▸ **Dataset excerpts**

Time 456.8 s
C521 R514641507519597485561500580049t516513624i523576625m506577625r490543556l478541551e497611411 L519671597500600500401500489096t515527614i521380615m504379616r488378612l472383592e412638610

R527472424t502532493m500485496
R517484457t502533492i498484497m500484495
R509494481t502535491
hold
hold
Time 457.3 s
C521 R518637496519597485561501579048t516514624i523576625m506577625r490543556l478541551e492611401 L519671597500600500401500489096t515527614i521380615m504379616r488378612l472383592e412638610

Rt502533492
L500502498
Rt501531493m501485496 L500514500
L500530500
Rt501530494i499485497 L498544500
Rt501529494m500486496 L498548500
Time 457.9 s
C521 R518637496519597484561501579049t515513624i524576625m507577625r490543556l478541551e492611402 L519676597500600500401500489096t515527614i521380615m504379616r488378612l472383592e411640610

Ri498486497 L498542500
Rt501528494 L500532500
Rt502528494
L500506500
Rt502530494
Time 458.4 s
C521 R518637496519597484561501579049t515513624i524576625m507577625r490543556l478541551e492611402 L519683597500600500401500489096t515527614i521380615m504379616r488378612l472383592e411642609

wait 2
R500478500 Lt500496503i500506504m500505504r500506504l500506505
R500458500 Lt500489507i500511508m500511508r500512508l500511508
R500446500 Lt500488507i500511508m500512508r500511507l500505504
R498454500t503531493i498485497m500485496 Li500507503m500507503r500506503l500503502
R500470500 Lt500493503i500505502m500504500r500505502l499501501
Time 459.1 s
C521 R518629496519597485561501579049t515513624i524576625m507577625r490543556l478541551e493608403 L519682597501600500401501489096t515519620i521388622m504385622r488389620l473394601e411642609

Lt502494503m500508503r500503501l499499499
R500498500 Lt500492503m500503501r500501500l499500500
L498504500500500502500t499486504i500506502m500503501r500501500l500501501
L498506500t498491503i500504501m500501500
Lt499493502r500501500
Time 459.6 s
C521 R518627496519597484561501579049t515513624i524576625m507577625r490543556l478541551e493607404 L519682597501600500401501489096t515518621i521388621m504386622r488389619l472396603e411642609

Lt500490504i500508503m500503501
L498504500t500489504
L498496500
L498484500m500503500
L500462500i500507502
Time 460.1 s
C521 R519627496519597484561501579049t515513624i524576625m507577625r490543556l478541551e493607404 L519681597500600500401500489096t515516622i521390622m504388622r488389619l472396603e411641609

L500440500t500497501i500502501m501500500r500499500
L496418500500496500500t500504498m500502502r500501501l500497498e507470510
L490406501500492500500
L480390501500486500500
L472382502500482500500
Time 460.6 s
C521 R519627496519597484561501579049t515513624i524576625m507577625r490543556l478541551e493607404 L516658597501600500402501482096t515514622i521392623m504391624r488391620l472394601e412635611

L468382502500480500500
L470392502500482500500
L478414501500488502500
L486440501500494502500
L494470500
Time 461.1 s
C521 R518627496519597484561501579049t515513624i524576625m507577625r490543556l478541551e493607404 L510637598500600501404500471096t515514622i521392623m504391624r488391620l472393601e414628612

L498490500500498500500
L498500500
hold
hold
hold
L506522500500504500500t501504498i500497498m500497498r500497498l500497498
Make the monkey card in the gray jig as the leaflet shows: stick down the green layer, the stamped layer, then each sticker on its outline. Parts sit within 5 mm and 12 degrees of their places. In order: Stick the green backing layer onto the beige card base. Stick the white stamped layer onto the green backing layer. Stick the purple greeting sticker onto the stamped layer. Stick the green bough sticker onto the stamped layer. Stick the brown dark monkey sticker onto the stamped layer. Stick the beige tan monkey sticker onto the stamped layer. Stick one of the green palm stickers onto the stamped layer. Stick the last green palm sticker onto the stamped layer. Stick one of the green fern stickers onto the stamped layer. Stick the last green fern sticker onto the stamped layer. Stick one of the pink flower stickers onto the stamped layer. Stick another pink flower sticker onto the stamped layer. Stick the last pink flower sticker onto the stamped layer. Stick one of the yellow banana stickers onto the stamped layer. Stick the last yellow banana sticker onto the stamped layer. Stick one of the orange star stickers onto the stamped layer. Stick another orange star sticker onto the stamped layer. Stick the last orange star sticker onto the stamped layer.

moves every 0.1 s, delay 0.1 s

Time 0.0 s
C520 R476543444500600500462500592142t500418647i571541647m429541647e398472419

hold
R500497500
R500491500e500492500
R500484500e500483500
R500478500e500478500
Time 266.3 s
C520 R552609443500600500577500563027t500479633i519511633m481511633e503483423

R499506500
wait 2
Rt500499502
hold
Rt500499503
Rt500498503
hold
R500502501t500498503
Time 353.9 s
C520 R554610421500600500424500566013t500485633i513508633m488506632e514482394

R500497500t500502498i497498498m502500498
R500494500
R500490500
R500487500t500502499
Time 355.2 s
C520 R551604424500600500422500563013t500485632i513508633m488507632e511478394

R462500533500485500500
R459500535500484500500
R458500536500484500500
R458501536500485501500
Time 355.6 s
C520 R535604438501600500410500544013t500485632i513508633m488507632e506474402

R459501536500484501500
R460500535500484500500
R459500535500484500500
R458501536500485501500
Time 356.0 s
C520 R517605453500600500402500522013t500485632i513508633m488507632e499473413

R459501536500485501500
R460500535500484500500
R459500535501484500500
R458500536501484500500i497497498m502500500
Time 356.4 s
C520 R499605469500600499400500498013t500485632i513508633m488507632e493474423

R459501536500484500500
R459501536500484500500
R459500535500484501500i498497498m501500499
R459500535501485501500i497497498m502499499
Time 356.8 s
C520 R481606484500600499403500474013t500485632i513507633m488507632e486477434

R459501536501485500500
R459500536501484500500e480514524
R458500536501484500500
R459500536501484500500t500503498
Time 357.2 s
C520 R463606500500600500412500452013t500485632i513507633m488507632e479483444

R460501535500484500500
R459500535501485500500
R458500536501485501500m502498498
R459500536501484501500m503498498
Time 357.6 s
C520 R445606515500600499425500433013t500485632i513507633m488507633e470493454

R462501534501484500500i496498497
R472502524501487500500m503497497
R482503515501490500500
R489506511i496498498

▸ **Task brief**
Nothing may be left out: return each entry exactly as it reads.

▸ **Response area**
Time 456.8 s
C521 R514641507519597485561500580049t516513624i523576625m506577625r490543556l478541551e497611411 L519671597500600500401500489096t515527614i521380615m504379616r488378612l472383592e412638610

R527472424t502532493m500485496
R517484457t502533492i498484497m500484495
R509494481t502535491
hold
hold
Time 457.3 s
C521 R518637496519597485561501579048t516514624i523576625m506577625r490543556l478541551e492611401 L519671597500600500401500489096t515527614i521380615m504379616r488378612l472383592e412638610

Rt502533492
L500502498
Rt501531493m501485496 L500514500
L500530500
Rt501530494i499485497 L498544500
Rt501529494m500486496 L498548500
Time 457.9 s
C521 R518637496519597484561501579049t515513624i524576625m507577625r490543556l478541551e492611402 L519676597500600500401500489096t515527614i521380615m504379616r488378612l472383592e411640610

Ri498486497 L498542500
Rt501528494 L500532500
Rt502528494
L500506500
Rt502530494
Time 458.4 s
C521 R518637496519597484561501579049t515513624i524576625m507577625r490543556l478541551e492611402 L519683597500600500401500489096t515527614i521380615m504379616r488378612l472383592e411642609

wait 2
R500478500 Lt500496503i500506504m500505504r500506504l500506505
R500458500 Lt500489507i500511508m500511508r500512508l500511508
R500446500 Lt500488507i500511508m500512508r500511507l500505504
R498454500t503531493i498485497m500485496 Li500507503m500507503r500506503l500503502
R500470500 Lt500493503i500505502m500504500r500505502l499501501
Time 459.1 s
C521 R518629496519597485561501579049t515513624i524576625m507577625r490543556l478541551e493608403 L519682597501600500401501489096t515519620i521388622m504385622r488389620l473394601e411642609

Lt502494503m500508503r500503501l499499499
R500498500 Lt500492503m500503501r500501500l499500500
L498504500500500502500t499486504i500506502m500503501r500501500l500501501
L498506500t498491503i500504501m500501500
Lt499493502r500501500
Time 459.6 s
C521 R518627496519597484561501579049t515513624i524576625m507577625r490543556l478541551e493607404 L519682597501600500401501489096t515518621i521388621m504386622r488389619l472396603e411642609

Lt500490504i500508503m500503501
L498504500t500489504
L498496500
L498484500m500503500
L500462500i500507502
Time 460.1 s
C521 R519627496519597484561501579049t515513624i524576625m507577625r490543556l478541551e493607404 L519681597500600500401500489096t515516622i521390622m504388622r488389619l472396603e411641609

L500440500t500497501i500502501m501500500r500499500
L496418500500496500500t500504498m500502502r500501501l500497498e507470510
L490406501500492500500
L480390501500486500500
L472382502500482500500
Time 460.6 s
C521 R519627496519597484561501579049t515513624i524576625m507577625r490543556l478541551e493607404 L516658597501600500402501482096t515514622i521392623m504391624r488391620l472394601e412635611

L468382502500480500500
L470392502500482500500
L478414501500488502500
L486440501500494502500
L494470500
Time 461.1 s
C521 R518627496519597484561501579049t515513624i524576625m507577625r490543556l478541551e493607404 L510637598500600501404500471096t515514622i521392623m504391624r488391620l472393601e414628612

L498490500500498500500
L498500500
hold
hold
hold
L506522500500504500500t501504498i500497498m500497498r500497498l500497498
Make the monkey card in the gray jig as the leaflet shows: stick down the green layer, the stamped layer, then each sticker on its outline. Parts sit within 5 mm and 12 degrees of their places. In order: Stick the green backing layer onto the beige card base. Stick the white stamped layer onto the green backing layer. Stick the purple greeting sticker onto the stamped layer. Stick the green bough sticker onto the stamped layer. Stick the brown dark monkey sticker onto the stamped layer. Stick the beige tan monkey sticker onto the stamped layer. Stick one of the green palm stickers onto the stamped layer. Stick the last green palm sticker onto the stamped layer. Stick one of the green fern stickers onto the stamped layer. Stick the last green fern sticker onto the stamped layer. Stick one of the pink flower stickers onto the stamped layer. Stick another pink flower sticker onto the stamped layer. Stick the last pink flower sticker onto the stamped layer. Stick one of the yellow banana stickers onto the stamped layer. Stick the last yellow banana sticker onto the stamped layer. Stick one of the orange star stickers onto the stamped layer. Stick another orange star sticker onto the stamped layer. Stick the last orange star sticker onto the stamped layer.

moves every 0.1 s, delay 0.1 s

Time 0.0 s
C520 R476543444500600500462500592142t500418647i571541647m429541647e398472419

hold
R500497500
R500491500e500492500
R500484500e500483500
R500478500e500478500
Time 266.3 s
C520 R552609443500600500577500563027t500479633i519511633m481511633e503483423

R499506500
wait 2
Rt500499502
hold
Rt500499503
Rt500498503
hold
R500502501t500498503
Time 353.9 s
C520 R554610421500600500424500566013t500485633i513508633m488506632e514482394

R500497500t500502498i497498498m502500498
R500494500
R500490500
R500487500t500502499
Time 355.2 s
C520 R551604424500600500422500563013t500485632i513508633m488507632e511478394

R462500533500485500500
R459500535500484500500
R458500536500484500500
R458501536500485501500
Time 355.6 s
C520 R535604438501600500410500544013t500485632i513508633m488507632e506474402

R459501536500484501500
R460500535500484500500
R459500535500484500500
R458501536500485501500
Time 356.0 s
C520 R517605453500600500402500522013t500485632i513508633m488507632e499473413

R459501536500485501500
R460500535500484500500
R459500535501484500500
R458500536501484500500i497497498m502500500
Time 356.4 s
C520 R499605469500600499400500498013t500485632i513508633m488507632e493474423

R459501536500484500500
R459501536500484500500
R459500535500484501500i498497498m501500499
R459500535501485501500i497497498m502499499
Time 356.8 s
C520 R481606484500600499403500474013t500485632i513507633m488507632e486477434

R459501536501485500500
R459500536501484500500e480514524
R458500536501484500500
R459500536501484500500t500503498
Time 357.2 s
C520 R463606500500600500412500452013t500485632i513507633m488507632e479483444

R460501535500484500500
R459500535501485500500
R458500536501485501500m502498498
R459500536501484501500m503498498
Time 357.6 s
C520 R445606515500600499425500433013t500485632i513507633m488507633e470493454

R462501534501484500500i496498497
R472502524501487500500m503497497
R482503515501490500500
R489506511i496498498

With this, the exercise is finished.